Según me contó después de un largo tiempo, se vio en apuros con los compradores, quisieron demandarlo, cobrarle daños y perjuicios, mientras él sentía que la úlcera se le traspasaba o perforaba. Sí se enojó conmigo, ni cuenta me di, porque junto con cambiar de opinión respecto de la venta, me fui a una bienal de pintura en Antigua, Guatemala y me olvidé de todo entre tanta maravilla, incluso de él, de sus papeles y los eventuales compradores de la propiedad.

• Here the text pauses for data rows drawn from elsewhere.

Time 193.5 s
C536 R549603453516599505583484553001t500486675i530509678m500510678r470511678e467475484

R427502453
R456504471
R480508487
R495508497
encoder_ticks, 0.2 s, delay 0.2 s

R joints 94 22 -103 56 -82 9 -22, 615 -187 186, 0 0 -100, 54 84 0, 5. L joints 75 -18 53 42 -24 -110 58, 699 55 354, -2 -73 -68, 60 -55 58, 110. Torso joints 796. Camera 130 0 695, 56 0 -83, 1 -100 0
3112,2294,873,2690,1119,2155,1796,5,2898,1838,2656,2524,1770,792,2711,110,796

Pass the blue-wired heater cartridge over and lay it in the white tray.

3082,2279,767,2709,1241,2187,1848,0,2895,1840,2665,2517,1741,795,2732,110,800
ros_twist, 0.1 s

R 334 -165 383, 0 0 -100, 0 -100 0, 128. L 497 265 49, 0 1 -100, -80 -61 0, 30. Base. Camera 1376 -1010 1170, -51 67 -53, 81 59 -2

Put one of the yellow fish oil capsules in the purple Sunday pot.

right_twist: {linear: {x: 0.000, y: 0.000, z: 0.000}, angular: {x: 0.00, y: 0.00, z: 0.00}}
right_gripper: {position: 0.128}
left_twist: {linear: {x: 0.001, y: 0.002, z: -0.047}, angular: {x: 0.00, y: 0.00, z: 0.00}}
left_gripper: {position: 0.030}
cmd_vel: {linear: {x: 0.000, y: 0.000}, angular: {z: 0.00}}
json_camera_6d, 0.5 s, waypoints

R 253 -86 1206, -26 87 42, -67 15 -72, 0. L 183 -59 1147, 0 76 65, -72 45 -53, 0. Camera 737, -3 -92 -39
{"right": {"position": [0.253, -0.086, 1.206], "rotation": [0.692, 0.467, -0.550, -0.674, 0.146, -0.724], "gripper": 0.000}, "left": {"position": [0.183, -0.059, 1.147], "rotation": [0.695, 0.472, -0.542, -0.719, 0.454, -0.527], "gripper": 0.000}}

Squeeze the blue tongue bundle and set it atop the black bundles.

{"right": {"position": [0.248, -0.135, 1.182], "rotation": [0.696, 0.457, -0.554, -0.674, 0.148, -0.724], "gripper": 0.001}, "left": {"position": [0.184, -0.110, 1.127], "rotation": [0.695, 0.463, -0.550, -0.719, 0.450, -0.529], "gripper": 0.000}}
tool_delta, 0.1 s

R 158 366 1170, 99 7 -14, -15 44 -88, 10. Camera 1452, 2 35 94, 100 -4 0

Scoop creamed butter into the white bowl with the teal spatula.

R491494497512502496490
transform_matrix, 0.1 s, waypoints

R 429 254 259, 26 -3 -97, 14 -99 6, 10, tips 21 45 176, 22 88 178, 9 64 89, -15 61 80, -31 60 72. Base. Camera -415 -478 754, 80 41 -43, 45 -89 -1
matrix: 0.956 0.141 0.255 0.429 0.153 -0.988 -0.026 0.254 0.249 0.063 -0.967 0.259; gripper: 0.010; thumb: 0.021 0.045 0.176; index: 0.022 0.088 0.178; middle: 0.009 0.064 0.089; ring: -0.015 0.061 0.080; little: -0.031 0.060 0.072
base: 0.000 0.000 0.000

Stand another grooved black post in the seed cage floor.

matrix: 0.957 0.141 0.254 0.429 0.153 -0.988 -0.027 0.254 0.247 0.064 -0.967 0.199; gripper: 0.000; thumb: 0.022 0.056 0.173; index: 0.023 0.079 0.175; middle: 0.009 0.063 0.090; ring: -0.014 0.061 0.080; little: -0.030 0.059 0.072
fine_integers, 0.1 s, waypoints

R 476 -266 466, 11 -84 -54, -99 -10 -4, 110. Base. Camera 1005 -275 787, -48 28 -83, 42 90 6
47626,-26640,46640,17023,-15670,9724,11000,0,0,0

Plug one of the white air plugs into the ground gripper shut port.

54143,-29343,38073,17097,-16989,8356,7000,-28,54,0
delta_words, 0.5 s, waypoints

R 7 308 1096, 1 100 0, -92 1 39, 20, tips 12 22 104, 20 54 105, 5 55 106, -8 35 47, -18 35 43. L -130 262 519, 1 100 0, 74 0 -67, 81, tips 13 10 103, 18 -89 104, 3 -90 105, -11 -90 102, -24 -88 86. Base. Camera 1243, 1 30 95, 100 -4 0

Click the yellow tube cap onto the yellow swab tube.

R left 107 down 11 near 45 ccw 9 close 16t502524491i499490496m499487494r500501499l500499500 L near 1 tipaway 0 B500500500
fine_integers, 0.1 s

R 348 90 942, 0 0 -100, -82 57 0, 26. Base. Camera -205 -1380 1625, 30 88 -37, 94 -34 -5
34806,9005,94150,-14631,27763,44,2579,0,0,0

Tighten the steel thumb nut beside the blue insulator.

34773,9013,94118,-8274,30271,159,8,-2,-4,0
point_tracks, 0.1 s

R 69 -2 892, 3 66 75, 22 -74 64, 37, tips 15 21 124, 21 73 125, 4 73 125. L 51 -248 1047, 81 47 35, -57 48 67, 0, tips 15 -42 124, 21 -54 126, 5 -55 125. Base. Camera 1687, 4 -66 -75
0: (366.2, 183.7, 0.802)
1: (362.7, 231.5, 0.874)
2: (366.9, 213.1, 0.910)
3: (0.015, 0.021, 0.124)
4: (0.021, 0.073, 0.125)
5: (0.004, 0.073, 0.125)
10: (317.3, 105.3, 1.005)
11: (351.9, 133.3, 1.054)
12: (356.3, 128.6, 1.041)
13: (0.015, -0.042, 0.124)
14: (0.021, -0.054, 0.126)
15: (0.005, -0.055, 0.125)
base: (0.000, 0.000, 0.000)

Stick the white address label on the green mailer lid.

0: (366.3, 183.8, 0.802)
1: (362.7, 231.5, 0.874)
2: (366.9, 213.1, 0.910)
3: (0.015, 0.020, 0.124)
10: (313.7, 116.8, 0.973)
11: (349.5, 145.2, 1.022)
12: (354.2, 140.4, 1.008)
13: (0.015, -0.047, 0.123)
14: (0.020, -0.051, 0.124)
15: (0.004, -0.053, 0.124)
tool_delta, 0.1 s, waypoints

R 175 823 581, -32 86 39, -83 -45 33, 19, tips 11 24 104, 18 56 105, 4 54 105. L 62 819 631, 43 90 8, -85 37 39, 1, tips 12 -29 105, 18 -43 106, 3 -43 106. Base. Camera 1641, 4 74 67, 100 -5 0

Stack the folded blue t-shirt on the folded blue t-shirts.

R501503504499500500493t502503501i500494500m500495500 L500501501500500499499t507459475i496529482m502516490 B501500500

El teléfono continuaba brincando en su colgador, lo tomé bruscamente y grité una respuesta, más bien era un ladrido, quién llamaba enmudeció. Más que colgar la bocina, virtualmente lo incrusté en la pared y esperé que no intentaran otra llamada pero me equivoqué, mi grito no había surtido ningún efecto, menos el que yo esperaba, el aparatito volvió a emitir su agudo sonido de atención y en la lejanía escuché la voz inconfundible de ratita muerta de mi amiga Paulina, más que hablar gemía un aló desesperado.
- Maruchi, estás ahí.....
- Maruchi, te desperté. ???
- Noooo, grité y a la vez pensé que mi pobre amiga era más tonta que un zapato…de cuándo aquí que yo dormía en el taller? También me juré que, aunque detesto los contestadores automáticos, esa misma mañana compraría uno, así no tendría la obligación de escuchar a quién no quiero oír tan temprano. Una de esas voces es la de Paulina, siempre se está quejando o sufriendo un dolor intenso, el que relata con lujo de detalles, obteniendo a cambio que le diga, que sus males no obedecen a otra cosa que a su falta de utilidad en la vida. Creo que en ocasiones le he dicho más de lo imaginable, pero ella continúa y sigue llamando.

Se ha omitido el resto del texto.